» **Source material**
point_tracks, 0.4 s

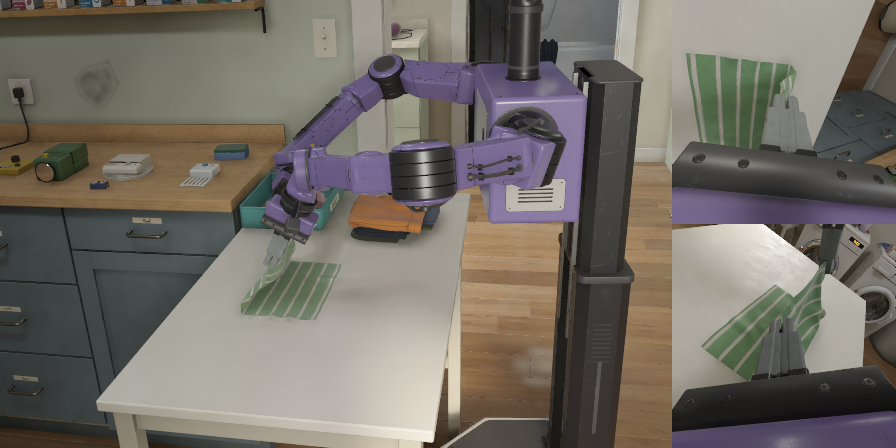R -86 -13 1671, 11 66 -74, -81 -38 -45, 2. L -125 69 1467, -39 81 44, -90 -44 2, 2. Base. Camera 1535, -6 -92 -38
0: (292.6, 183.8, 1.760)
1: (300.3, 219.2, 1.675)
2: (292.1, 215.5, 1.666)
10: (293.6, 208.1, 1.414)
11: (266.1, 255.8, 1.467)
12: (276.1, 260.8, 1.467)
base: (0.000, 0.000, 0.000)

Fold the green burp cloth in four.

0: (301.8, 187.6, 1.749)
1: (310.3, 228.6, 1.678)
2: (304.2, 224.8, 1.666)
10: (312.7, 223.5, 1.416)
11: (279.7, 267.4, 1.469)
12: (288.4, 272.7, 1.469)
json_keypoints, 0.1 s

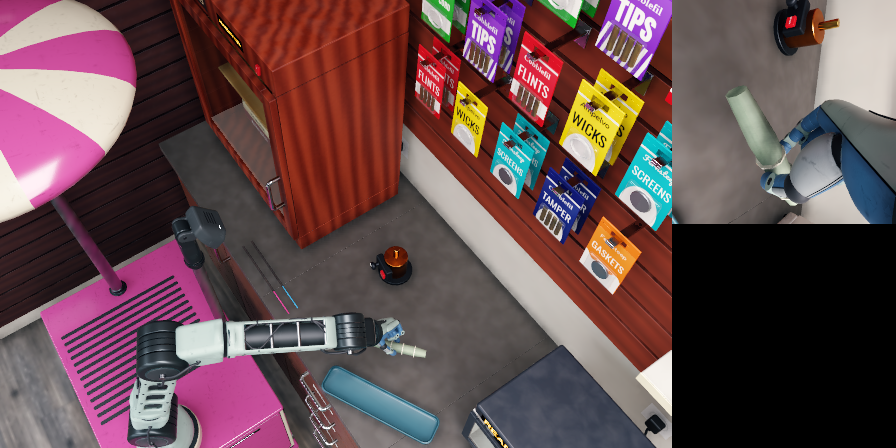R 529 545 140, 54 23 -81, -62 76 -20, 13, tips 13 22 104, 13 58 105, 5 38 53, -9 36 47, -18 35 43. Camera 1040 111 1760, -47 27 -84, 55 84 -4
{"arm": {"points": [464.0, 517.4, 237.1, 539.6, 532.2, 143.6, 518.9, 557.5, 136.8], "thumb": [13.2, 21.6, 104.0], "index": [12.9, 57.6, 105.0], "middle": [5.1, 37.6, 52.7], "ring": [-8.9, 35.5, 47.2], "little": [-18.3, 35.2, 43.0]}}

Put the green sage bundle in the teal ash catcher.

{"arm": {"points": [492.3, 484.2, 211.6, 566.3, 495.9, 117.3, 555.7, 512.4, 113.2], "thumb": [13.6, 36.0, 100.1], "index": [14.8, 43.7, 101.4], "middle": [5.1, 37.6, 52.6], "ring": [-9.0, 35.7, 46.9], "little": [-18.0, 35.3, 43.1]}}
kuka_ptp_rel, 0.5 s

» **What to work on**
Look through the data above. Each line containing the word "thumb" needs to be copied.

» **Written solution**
{"arm": {"points": [464.0, 517.4, 237.1, 539.6, 532.2, 143.6, 518.9, 557.5, 136.8], "thumb": [13.2, 21.6, 104.0], "index": [12.9, 57.6, 105.0], "middle": [5.1, 37.6, 52.7], "ring": [-8.9, 35.5, 47.2], "little": [-18.3, 35.2, 43.0]}}
{"arm": {"points": [492.3, 484.2, 211.6, 566.3, 495.9, 117.3, 555.7, 512.4, 113.2], "thumb": [13.6, 36.0, 100.1], "index": [14.8, 43.7, 101.4], "middle": [5.1, 37.6, 52.6], "ring": [-9.0, 35.7, 46.9], "little": [-18.0, 35.3, 43.1]}}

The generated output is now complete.